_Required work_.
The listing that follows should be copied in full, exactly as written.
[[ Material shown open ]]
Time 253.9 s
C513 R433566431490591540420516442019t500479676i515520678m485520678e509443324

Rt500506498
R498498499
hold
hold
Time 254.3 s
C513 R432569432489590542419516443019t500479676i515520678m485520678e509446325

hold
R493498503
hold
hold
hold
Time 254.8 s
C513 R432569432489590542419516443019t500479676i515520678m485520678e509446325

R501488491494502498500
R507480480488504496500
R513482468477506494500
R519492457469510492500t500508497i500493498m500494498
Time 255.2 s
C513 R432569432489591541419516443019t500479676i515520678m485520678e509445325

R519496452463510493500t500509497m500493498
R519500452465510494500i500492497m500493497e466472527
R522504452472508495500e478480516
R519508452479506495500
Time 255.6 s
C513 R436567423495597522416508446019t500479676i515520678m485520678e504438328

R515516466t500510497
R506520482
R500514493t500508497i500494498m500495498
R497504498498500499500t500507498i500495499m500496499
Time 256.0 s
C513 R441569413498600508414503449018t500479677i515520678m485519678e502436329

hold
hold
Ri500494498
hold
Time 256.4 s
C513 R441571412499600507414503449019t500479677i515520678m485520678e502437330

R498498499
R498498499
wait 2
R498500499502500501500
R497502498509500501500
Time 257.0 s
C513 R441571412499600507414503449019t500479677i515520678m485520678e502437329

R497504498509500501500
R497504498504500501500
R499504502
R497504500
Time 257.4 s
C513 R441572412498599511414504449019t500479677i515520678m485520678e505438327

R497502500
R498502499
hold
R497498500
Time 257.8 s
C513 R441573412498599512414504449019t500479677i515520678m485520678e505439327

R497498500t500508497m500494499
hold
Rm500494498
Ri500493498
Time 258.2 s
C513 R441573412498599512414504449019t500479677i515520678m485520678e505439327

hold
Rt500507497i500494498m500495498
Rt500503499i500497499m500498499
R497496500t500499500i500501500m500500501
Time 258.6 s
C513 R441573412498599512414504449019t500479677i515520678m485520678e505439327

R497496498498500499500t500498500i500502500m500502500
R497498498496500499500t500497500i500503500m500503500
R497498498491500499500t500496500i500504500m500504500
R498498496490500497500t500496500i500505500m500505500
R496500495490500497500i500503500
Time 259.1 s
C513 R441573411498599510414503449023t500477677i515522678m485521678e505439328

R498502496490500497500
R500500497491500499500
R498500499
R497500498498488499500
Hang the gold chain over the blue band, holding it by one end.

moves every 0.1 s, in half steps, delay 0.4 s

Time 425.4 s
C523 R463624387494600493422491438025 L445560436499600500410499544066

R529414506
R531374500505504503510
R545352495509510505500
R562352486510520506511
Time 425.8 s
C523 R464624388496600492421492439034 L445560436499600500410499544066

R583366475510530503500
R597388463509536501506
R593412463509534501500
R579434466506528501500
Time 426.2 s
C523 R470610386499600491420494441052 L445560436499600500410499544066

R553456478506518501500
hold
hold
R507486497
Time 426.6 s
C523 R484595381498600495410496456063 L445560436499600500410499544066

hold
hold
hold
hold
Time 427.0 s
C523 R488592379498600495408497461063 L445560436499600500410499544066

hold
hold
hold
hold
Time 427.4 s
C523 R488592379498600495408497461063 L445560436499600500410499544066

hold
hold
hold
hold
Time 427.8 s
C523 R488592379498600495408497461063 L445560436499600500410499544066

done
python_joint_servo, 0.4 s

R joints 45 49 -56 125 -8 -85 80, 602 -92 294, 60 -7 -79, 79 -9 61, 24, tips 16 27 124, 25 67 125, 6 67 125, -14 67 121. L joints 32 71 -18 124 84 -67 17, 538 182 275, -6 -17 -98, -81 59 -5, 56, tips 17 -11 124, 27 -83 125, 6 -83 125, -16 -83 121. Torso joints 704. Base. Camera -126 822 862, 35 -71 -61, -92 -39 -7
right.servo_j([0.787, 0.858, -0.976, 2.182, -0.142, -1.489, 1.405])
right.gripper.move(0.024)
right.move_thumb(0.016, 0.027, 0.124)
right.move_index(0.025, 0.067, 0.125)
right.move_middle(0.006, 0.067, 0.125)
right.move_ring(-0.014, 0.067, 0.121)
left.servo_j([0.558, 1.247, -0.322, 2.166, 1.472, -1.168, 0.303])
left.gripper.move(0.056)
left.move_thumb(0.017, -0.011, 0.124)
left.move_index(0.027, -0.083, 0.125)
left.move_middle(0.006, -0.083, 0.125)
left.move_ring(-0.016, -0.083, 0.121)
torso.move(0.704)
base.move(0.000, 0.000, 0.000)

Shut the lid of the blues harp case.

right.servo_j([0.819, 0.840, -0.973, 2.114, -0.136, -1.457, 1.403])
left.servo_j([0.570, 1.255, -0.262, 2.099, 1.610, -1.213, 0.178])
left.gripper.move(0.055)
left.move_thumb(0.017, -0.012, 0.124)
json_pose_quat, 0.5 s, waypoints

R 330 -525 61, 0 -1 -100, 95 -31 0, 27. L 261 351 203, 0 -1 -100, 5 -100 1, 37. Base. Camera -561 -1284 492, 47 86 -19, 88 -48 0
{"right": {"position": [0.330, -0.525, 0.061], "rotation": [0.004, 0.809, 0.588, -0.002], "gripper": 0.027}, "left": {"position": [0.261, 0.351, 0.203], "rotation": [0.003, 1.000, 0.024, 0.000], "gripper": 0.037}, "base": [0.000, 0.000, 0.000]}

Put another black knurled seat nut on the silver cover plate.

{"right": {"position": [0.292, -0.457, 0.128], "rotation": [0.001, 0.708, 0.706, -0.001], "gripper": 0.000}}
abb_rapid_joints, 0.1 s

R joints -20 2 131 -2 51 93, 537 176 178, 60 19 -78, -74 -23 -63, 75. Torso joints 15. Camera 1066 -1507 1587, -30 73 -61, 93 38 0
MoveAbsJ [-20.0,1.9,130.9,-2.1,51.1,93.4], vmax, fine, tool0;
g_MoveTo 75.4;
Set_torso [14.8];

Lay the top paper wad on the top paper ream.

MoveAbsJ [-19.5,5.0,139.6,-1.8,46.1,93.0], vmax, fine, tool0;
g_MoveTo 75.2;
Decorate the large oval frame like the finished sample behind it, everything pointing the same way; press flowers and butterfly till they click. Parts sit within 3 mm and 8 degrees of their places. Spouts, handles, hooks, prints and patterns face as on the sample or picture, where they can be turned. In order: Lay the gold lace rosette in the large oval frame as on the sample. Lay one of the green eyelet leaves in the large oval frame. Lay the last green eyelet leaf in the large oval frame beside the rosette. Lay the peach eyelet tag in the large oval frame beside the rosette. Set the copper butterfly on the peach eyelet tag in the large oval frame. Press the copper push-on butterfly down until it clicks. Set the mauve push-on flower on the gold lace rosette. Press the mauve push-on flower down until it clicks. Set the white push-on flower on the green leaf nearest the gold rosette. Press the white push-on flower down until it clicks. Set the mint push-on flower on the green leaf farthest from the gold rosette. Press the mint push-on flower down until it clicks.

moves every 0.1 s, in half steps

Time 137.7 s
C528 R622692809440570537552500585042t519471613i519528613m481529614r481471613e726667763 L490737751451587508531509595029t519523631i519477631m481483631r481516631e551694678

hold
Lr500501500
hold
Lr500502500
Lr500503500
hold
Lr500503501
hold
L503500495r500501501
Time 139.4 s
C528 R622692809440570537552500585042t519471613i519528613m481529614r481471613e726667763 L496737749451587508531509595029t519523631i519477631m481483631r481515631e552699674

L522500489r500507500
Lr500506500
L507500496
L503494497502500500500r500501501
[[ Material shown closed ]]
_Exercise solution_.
Time 253.9 s
C513 R433566431490591540420516442019t500479676i515520678m485520678e509443324

Rt500506498
R498498499
hold
hold
Time 254.3 s
C513 R432569432489590542419516443019t500479676i515520678m485520678e509446325

hold
R493498503
hold
hold
hold
Time 254.8 s
C513 R432569432489590542419516443019t500479676i515520678m485520678e509446325

R501488491494502498500
R507480480488504496500
R513482468477506494500
R519492457469510492500t500508497i500493498m500494498
Time 255.2 s
C513 R432569432489591541419516443019t500479676i515520678m485520678e509445325

R519496452463510493500t500509497m500493498
R519500452465510494500i500492497m500493497e466472527
R522504452472508495500e478480516
R519508452479506495500
Time 255.6 s
C513 R436567423495597522416508446019t500479676i515520678m485520678e504438328

R515516466t500510497
R506520482
R500514493t500508497i500494498m500495498
R497504498498500499500t500507498i500495499m500496499
Time 256.0 s
C513 R441569413498600508414503449018t500479677i515520678m485519678e502436329

hold
hold
Ri500494498
hold
Time 256.4 s
C513 R441571412499600507414503449019t500479677i515520678m485520678e502437330

R498498499
R498498499
wait 2
R498500499502500501500
R497502498509500501500
Time 257.0 s
C513 R441571412499600507414503449019t500479677i515520678m485520678e502437329

R497504498509500501500
R497504498504500501500
R499504502
R497504500
Time 257.4 s
C513 R441572412498599511414504449019t500479677i515520678m485520678e505438327

R497502500
R498502499
hold
R497498500
Time 257.8 s
C513 R441573412498599512414504449019t500479677i515520678m485520678e505439327

R497498500t500508497m500494499
hold
Rm500494498
Ri500493498
Time 258.2 s
C513 R441573412498599512414504449019t500479677i515520678m485520678e505439327

hold
Rt500507497i500494498m500495498
Rt500503499i500497499m500498499
R497496500t500499500i500501500m500500501
Time 258.6 s
C513 R441573412498599512414504449019t500479677i515520678m485520678e505439327

R497496498498500499500t500498500i500502500m500502500
R497498498496500499500t500497500i500503500m500503500
R497498498491500499500t500496500i500504500m500504500
R498498496490500497500t500496500i500505500m500505500
R496500495490500497500i500503500
Time 259.1 s
C513 R441573411498599510414503449023t500477677i515522678m485521678e505439328

R498502496490500497500
R500500497491500499500
R498500499
R497500498498488499500
Hang the gold chain over the blue band, holding it by one end.

moves every 0.1 s, in half steps, delay 0.4 s

Time 425.4 s
C523 R463624387494600493422491438025 L445560436499600500410499544066

R529414506
R531374500505504503510
R545352495509510505500
R562352486510520506511
Time 425.8 s
C523 R464624388496600492421492439034 L445560436499600500410499544066

R583366475510530503500
R597388463509536501506
R593412463509534501500
R579434466506528501500
Time 426.2 s
C523 R470610386499600491420494441052 L445560436499600500410499544066

R553456478506518501500
hold
hold
R507486497
Time 426.6 s
C523 R484595381498600495410496456063 L445560436499600500410499544066

hold
hold
hold
hold
Time 427.0 s
C523 R488592379498600495408497461063 L445560436499600500410499544066

hold
hold
hold
hold
Time 427.4 s
C523 R488592379498600495408497461063 L445560436499600500410499544066

hold
hold
hold
hold
Time 427.8 s
C523 R488592379498600495408497461063 L445560436499600500410499544066

done
python_joint_servo, 0.4 s

R joints 45 49 -56 125 -8 -85 80, 602 -92 294, 60 -7 -79, 79 -9 61, 24, tips 16 27 124, 25 67 125, 6 67 125, -14 67 121. L joints 32 71 -18 124 84 -67 17, 538 182 275, -6 -17 -98, -81 59 -5, 56, tips 17 -11 124, 27 -83 125, 6 -83 125, -16 -83 121. Torso joints 704. Base. Camera -126 822 862, 35 -71 -61, -92 -39 -7
right.servo_j([0.787, 0.858, -0.976, 2.182, -0.142, -1.489, 1.405])
right.gripper.move(0.024)
right.move_thumb(0.016, 0.027, 0.124)
right.move_index(0.025, 0.067, 0.125)
right.move_middle(0.006, 0.067, 0.125)
right.move_ring(-0.014, 0.067, 0.121)
left.servo_j([0.558, 1.247, -0.322, 2.166, 1.472, -1.168, 0.303])
left.gripper.move(0.056)
left.move_thumb(0.017, -0.011, 0.124)
left.move_index(0.027, -0.083, 0.125)
left.move_middle(0.006, -0.083, 0.125)
left.move_ring(-0.016, -0.083, 0.121)
torso.move(0.704)
base.move(0.000, 0.000, 0.000)

Shut the lid of the blues harp case.

right.servo_j([0.819, 0.840, -0.973, 2.114, -0.136, -1.457, 1.403])
left.servo_j([0.570, 1.255, -0.262, 2.099, 1.610, -1.213, 0.178])
left.gripper.move(0.055)
left.move_thumb(0.017, -0.012, 0.124)
json_pose_quat, 0.5 s, waypoints

R 330 -525 61, 0 -1 -100, 95 -31 0, 27. L 261 351 203, 0 -1 -100, 5 -100 1, 37. Base. Camera -561 -1284 492, 47 86 -19, 88 -48 0
{"right": {"position": [0.330, -0.525, 0.061], "rotation": [0.004, 0.809, 0.588, -0.002], "gripper": 0.027}, "left": {"position": [0.261, 0.351, 0.203], "rotation": [0.003, 1.000, 0.024, 0.000], "gripper": 0.037}, "base": [0.000, 0.000, 0.000]}

Put another black knurled seat nut on the silver cover plate.

{"right": {"position": [0.292, -0.457, 0.128], "rotation": [0.001, 0.708, 0.706, -0.001], "gripper": 0.000}}
abb_rapid_joints, 0.1 s

R joints -20 2 131 -2 51 93, 537 176 178, 60 19 -78, -74 -23 -63, 75. Torso joints 15. Camera 1066 -1507 1587, -30 73 -61, 93 38 0
MoveAbsJ [-20.0,1.9,130.9,-2.1,51.1,93.4], vmax, fine, tool0;
g_MoveTo 75.4;
Set_torso [14.8];

Lay the top paper wad on the top paper ream.

MoveAbsJ [-19.5,5.0,139.6,-1.8,46.1,93.0], vmax, fine, tool0;
g_MoveTo 75.2;
Decorate the large oval frame like the finished sample behind it, everything pointing the same way; press flowers and butterfly till they click. Parts sit within 3 mm and 8 degrees of their places. Spouts, handles, hooks, prints and patterns face as on the sample or picture, where they can be turned. In order: Lay the gold lace rosette in the large oval frame as on the sample. Lay one of the green eyelet leaves in the large oval frame. Lay the last green eyelet leaf in the large oval frame beside the rosette. Lay the peach eyelet tag in the large oval frame beside the rosette. Set the copper butterfly on the peach eyelet tag in the large oval frame. Press the copper push-on butterfly down until it clicks. Set the mauve push-on flower on the gold lace rosette. Press the mauve push-on flower down until it clicks. Set the white push-on flower on the green leaf nearest the gold rosette. Press the white push-on flower down until it clicks. Set the mint push-on flower on the green leaf farthest from the gold rosette. Press the mint push-on flower down until it clicks.

moves every 0.1 s, in half steps

Time 137.7 s
C528 R622692809440570537552500585042t519471613i519528613m481529614r481471613e726667763 L490737751451587508531509595029t519523631i519477631m481483631r481516631e551694678

hold
Lr500501500
hold
Lr500502500
Lr500503500
hold
Lr500503501
hold
L503500495r500501501
Time 139.4 s
C528 R622692809440570537552500585042t519471613i519528613m481529614r481471613e726667763 L496737749451587508531509595029t519523631i519477631m481483631r481515631e552699674

L522500489r500507500
Lr500506500
L507500496
L503494497502500500500r500501501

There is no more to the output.